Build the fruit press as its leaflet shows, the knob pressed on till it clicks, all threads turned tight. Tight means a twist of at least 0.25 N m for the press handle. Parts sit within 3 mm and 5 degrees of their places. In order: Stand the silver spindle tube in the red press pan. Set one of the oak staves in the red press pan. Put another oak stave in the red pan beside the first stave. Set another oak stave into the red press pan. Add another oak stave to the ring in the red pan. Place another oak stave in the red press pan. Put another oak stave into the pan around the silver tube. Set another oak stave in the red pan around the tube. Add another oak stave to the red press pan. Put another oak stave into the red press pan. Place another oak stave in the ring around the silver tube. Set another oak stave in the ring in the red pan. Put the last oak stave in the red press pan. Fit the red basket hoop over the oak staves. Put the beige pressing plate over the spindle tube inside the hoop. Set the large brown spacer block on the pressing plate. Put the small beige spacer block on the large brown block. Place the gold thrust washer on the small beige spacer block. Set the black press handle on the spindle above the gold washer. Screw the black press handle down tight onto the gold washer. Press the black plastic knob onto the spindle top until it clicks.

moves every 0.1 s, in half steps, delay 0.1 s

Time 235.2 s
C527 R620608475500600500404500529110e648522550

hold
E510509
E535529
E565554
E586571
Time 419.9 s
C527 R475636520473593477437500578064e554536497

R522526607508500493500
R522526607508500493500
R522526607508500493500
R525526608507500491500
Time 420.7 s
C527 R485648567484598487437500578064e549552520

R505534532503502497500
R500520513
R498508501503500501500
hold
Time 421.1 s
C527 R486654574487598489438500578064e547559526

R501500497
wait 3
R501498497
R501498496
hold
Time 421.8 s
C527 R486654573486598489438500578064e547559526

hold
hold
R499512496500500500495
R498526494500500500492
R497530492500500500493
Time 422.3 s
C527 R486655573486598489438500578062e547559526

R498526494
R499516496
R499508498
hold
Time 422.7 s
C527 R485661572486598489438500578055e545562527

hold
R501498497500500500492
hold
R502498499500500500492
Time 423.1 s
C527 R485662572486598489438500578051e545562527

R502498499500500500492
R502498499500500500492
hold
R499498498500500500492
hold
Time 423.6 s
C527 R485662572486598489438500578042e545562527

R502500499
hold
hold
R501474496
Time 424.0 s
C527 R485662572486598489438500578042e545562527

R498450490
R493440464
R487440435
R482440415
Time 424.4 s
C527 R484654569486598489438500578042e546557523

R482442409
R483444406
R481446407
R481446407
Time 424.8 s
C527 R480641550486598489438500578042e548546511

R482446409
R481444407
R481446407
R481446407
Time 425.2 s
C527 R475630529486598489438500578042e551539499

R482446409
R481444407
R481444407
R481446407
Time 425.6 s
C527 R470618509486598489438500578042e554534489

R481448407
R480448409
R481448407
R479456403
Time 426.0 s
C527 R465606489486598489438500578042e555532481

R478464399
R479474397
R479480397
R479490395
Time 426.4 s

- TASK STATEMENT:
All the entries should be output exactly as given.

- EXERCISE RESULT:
Build the fruit press as its leaflet shows, the knob pressed on till it clicks, all threads turned tight. Tight means a twist of at least 0.25 N m for the press handle. Parts sit within 3 mm and 5 degrees of their places. In order: Stand the silver spindle tube in the red press pan. Set one of the oak staves in the red press pan. Put another oak stave in the red pan beside the first stave. Set another oak stave into the red press pan. Add another oak stave to the ring in the red pan. Place another oak stave in the red press pan. Put another oak stave into the pan around the silver tube. Set another oak stave in the red pan around the tube. Add another oak stave to the red press pan. Put another oak stave into the red press pan. Place another oak stave in the ring around the silver tube. Set another oak stave in the ring in the red pan. Put the last oak stave in the red press pan. Fit the red basket hoop over the oak staves. Put the beige pressing plate over the spindle tube inside the hoop. Set the large brown spacer block on the pressing plate. Put the small beige spacer block on the large brown block. Place the gold thrust washer on the small beige spacer block. Set the black press handle on the spindle above the gold washer. Screw the black press handle down tight onto the gold washer. Press the black plastic knob onto the spindle top until it clicks.

moves every 0.1 s, in half steps, delay 0.1 s

Time 235.2 s
C527 R620608475500600500404500529110e648522550

hold
E510509
E535529
E565554
E586571
Time 419.9 s
C527 R475636520473593477437500578064e554536497

R522526607508500493500
R522526607508500493500
R522526607508500493500
R525526608507500491500
Time 420.7 s
C527 R485648567484598487437500578064e549552520

R505534532503502497500
R500520513
R498508501503500501500
hold
Time 421.1 s
C527 R486654574487598489438500578064e547559526

R501500497
wait 3
R501498497
R501498496
hold
Time 421.8 s
C527 R486654573486598489438500578064e547559526

hold
hold
R499512496500500500495
R498526494500500500492
R497530492500500500493
Time 422.3 s
C527 R486655573486598489438500578062e547559526

R498526494
R499516496
R499508498
hold
Time 422.7 s
C527 R485661572486598489438500578055e545562527

hold
R501498497500500500492
hold
R502498499500500500492
Time 423.1 s
C527 R485662572486598489438500578051e545562527

R502498499500500500492
R502498499500500500492
hold
R499498498500500500492
hold
Time 423.6 s
C527 R485662572486598489438500578042e545562527

R502500499
hold
hold
R501474496
Time 424.0 s
C527 R485662572486598489438500578042e545562527

R498450490
R493440464
R487440435
R482440415
Time 424.4 s
C527 R484654569486598489438500578042e546557523

R482442409
R483444406
R481446407
R481446407
Time 424.8 s
C527 R480641550486598489438500578042e548546511

R482446409
R481444407
R481446407
R481446407
Time 425.2 s
C527 R475630529486598489438500578042e551539499

R482446409
R481444407
R481444407
R481446407
Time 425.6 s
C527 R470618509486598489438500578042e554534489

R481448407
R480448409
R481448407
R479456403
Time 426.0 s
C527 R465606489486598489438500578042e555532481

R478464399
R479474397
R479480397
R479490395
Time 426.4 s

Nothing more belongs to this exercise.